Seluruh pertandingan hanya bisa digambarkan sebagai sangat tragis. Sejak ronde pertama, Xu Sanshi sudah mengalami cedera parah. Meskipun kemudian ia melebih-lebihkan cederanya, Bei Bei telah memastikan bahwa penyebab cederanya memang nyata.
Di ronde kedua, He Caitou telah menggunakan seluruh kekuatannya, dan Xiao Xiao mengalami luka parah—bahkan jiwa bela dirinya hancur oleh lawannya. Seandainya ia tidak terlahir dengan dua Jiwa Bela Diri, ini akan menjadi pukulan yang cukup serius untuk memaksanya keluar dari kompetisi.
Ronde ketiga tidak berakhir lebih baik, dengan Bei Bei pingsan setelah mengalami luka parah, dan Huo Yuhao tergeletak di tanah, kelelahan. Yang mengejutkan, kemenangan terakhir diraih oleh Wang Dong, yang kekuatan jiwanya telah benar-benar habis.
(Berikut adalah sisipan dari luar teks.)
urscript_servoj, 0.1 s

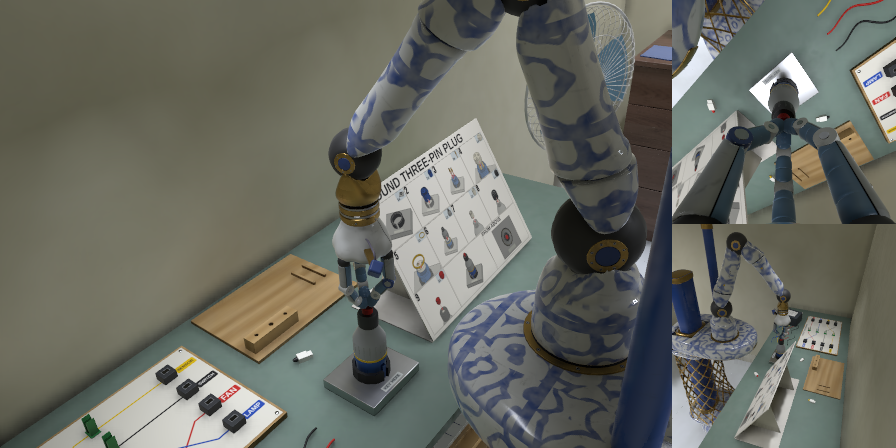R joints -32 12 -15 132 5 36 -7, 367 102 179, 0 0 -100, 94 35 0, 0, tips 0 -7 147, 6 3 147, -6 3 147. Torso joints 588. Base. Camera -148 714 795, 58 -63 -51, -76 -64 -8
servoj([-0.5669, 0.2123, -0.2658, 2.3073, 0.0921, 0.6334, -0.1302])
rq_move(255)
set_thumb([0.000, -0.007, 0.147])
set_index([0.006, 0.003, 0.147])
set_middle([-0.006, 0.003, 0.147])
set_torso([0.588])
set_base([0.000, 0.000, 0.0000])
Dalam tiga ronde pertandingan ini, dapat dikatakan bahwa setiap anggota Tujuh Monster Shrek telah berusaha sebaik mungkin, dan menggunakan setiap trik yang mereka miliki. Mereka menang berkat ketekunan dan tekad yang kuat, meskipun merupakan tim yang jauh lebih lemah daripada lawan mereka, dan meraih kemenangan akhir.
Kemenangan ini diraih dengan susah payah, tetapi bagi tim Akademi Shrek dan Tujuh Monster Shrek, ini tak diragukan lagi adalah kemenangan yang gemilang. Sebuah kejayaan yang tak tertandingi.
Air mata mulai mengalir tak terkendali di pipi Wang Yan saat ia berusaha memahami bagaimana Wang Dong memanggil Jiwa Bela Diri kedua, dan kekuatan yang digunakan Huo Yuhao untuk mengalahkan lawannya.
Satu-satunya pikiran yang memenuhi kepalanya adalah kemenangan. Mereka telah meraih kemenangan akhir. Shrek telah menang.
Kemenangan bagi Akademi Shrek dalam Turnamen Akademi Master Jiwa Benua Elit bukanlah hal yang sulit selama setidaknya beberapa ribu tahun. Kompetisi ini memang sulit, tetapi di hati Wang Yan, ini lebih bermakna daripada kemenangan mudah oleh anggota biasa Akademi Shrek. Dia bisa melihat tujuh bintang secara bertahap bangkit. Dalam waktu dekat, Tujuh Monster ini pasti akan menjadi pilar kuat Akademi Shrek.
Jauh di sana, di balik Kota Kekaisaran dan benteng-bentengnya, Kaisar Bintang Luo telah melepas mahkotanya.